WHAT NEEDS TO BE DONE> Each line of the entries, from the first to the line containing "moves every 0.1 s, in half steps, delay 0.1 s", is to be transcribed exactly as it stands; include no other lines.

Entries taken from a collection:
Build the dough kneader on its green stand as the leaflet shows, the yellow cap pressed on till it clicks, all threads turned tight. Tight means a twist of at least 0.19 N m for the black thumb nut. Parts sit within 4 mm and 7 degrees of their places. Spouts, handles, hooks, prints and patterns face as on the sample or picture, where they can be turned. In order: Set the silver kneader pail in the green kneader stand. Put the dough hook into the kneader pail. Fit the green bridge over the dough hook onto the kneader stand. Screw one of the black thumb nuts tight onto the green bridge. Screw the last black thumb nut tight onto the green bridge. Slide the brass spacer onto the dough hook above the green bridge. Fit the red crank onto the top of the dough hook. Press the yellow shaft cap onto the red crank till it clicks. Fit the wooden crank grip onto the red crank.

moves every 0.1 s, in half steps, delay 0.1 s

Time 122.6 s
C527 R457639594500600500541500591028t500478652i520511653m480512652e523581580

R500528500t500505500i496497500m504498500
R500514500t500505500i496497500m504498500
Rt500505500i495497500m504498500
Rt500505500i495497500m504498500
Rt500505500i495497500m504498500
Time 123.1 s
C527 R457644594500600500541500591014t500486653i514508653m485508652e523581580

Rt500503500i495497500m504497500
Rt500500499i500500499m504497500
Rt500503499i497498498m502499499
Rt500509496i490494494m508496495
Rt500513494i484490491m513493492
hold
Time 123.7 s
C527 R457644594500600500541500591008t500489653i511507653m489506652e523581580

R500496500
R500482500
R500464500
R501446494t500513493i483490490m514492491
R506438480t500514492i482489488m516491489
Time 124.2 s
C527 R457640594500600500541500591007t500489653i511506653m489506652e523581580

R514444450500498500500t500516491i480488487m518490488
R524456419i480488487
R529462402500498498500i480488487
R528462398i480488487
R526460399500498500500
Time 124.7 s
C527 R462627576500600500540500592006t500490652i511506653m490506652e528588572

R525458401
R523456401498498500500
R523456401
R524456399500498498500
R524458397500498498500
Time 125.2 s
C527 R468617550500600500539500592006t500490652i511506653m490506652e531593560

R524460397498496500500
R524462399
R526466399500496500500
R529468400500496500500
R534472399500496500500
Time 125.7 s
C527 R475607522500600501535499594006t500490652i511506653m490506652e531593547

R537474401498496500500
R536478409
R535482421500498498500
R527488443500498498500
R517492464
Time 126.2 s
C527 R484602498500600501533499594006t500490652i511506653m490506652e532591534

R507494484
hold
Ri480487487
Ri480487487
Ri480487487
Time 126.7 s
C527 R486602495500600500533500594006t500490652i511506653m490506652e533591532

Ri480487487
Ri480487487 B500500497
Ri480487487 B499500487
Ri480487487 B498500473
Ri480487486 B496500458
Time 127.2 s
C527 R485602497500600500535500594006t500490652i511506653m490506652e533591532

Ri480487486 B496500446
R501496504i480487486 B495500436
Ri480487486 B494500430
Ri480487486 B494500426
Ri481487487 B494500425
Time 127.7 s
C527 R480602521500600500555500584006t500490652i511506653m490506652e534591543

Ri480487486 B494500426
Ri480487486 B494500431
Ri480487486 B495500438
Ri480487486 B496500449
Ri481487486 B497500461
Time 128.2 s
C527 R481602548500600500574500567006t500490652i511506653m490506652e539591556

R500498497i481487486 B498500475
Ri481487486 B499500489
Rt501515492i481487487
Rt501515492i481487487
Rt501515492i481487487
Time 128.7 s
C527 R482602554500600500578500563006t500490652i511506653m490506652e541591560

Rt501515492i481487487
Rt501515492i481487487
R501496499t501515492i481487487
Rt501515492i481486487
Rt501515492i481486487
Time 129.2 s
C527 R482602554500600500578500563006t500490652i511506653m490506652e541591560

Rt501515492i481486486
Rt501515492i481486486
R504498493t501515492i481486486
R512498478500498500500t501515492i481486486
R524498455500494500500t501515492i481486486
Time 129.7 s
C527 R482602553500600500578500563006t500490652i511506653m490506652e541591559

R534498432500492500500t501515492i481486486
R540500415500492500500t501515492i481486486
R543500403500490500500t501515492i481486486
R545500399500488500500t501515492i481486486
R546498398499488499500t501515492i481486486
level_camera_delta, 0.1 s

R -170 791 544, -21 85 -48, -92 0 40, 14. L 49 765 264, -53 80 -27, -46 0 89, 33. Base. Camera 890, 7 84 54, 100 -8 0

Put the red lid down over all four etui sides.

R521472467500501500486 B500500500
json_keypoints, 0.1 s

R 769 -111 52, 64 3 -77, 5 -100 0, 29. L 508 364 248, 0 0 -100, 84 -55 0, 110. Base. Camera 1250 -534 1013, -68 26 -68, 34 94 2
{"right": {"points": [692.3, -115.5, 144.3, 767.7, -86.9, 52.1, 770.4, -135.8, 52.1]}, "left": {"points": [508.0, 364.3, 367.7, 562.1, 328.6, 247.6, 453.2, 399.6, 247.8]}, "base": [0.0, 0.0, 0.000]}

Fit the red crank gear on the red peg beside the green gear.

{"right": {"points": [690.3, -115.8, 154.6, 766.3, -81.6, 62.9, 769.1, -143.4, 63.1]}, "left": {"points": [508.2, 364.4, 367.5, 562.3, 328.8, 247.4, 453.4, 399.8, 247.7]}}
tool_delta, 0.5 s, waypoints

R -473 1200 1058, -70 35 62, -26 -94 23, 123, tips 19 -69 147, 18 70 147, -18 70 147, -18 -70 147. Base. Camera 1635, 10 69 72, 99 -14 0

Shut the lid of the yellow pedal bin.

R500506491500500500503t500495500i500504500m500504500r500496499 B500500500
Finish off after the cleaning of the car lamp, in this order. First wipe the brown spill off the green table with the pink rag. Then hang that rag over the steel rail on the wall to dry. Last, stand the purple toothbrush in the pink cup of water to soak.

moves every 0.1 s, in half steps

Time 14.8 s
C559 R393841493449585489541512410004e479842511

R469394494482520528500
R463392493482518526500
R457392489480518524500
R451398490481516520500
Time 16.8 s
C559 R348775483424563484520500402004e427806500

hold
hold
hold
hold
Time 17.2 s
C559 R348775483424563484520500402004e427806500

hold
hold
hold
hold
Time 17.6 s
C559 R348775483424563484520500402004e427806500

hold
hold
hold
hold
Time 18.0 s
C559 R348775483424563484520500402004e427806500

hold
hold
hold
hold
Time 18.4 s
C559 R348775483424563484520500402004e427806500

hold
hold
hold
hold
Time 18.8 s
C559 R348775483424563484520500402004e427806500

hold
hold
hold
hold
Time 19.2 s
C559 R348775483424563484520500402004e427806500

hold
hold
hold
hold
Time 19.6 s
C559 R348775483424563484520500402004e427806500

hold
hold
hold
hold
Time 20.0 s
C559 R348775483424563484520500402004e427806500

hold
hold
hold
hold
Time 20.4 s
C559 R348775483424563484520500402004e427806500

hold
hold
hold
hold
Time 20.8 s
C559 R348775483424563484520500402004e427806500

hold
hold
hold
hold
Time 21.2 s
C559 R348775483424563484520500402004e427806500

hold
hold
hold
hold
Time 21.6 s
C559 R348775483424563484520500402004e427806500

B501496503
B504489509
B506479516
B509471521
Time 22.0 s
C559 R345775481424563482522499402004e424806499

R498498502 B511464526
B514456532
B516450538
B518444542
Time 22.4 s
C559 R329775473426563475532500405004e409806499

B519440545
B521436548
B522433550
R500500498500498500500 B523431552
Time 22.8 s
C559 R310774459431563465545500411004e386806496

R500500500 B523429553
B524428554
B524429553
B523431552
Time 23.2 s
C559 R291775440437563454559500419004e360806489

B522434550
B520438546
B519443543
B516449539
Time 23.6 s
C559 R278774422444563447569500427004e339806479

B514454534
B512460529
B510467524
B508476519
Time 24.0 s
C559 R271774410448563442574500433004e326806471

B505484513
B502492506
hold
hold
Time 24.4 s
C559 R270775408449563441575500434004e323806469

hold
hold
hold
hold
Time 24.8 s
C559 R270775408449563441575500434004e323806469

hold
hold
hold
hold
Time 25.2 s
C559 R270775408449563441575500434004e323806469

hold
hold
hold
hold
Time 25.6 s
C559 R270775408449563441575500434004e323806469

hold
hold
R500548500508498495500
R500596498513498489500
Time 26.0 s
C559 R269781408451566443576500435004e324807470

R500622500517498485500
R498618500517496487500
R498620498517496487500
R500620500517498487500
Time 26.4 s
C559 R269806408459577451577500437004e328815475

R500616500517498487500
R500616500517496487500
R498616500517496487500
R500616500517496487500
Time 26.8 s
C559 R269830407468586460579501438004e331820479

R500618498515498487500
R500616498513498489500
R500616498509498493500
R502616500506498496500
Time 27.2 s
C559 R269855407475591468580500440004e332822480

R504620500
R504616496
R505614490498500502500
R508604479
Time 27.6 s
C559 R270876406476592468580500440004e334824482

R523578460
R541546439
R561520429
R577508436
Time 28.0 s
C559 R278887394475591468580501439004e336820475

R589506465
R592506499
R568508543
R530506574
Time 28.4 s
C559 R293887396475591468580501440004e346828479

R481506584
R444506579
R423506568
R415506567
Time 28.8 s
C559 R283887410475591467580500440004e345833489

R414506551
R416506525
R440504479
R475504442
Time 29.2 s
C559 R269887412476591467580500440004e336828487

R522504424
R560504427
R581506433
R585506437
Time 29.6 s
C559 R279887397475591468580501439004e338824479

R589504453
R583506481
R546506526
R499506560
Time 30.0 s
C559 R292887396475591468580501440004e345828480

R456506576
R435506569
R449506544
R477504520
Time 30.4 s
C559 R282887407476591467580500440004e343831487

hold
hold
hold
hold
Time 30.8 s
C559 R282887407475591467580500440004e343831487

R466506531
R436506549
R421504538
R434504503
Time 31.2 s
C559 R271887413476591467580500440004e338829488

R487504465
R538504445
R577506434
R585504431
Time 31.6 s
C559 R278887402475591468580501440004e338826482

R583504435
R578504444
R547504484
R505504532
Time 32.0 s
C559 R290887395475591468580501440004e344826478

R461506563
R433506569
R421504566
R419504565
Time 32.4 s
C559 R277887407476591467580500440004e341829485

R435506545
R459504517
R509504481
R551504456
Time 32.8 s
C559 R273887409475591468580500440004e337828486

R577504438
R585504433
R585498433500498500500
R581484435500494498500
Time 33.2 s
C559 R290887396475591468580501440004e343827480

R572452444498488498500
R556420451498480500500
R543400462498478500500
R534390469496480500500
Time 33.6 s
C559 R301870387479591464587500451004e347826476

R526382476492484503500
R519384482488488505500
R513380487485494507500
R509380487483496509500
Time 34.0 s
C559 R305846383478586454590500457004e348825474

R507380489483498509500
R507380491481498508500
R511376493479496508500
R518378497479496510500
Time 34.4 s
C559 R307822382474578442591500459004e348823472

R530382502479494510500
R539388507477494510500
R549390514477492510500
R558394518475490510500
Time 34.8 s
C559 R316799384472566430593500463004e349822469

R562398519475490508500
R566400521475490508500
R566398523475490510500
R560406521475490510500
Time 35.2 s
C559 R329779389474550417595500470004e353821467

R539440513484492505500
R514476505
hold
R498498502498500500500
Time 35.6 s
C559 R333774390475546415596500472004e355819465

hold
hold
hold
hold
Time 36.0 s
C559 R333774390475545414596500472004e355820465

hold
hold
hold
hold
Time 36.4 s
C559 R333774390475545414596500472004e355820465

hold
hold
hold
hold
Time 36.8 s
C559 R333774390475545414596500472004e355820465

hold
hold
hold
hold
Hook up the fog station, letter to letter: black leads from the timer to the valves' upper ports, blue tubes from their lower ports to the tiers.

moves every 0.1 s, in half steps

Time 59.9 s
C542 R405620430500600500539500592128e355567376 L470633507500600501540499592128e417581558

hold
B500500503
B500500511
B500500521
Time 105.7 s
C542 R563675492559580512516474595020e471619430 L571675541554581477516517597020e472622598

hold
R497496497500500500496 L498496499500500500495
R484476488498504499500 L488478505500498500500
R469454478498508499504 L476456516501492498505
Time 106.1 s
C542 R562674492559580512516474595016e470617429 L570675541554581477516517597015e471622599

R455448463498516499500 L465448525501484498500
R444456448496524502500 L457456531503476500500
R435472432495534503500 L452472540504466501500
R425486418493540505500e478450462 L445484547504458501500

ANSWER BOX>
Build the dough kneader on its green stand as the leaflet shows, the yellow cap pressed on till it clicks, all threads turned tight. Tight means a twist of at least 0.19 N m for the black thumb nut. Parts sit within 4 mm and 7 degrees of their places. Spouts, handles, hooks, prints and patterns face as on the sample or picture, where they can be turned. In order: Set the silver kneader pail in the green kneader stand. Put the dough hook into the kneader pail. Fit the green bridge over the dough hook onto the kneader stand. Screw one of the black thumb nuts tight onto the green bridge. Screw the last black thumb nut tight onto the green bridge. Slide the brass spacer onto the dough hook above the green bridge. Fit the red crank onto the top of the dough hook. Press the yellow shaft cap onto the red crank till it clicks. Fit the wooden crank grip onto the red crank.

moves every 0.1 s, in half steps, delay 0.1 s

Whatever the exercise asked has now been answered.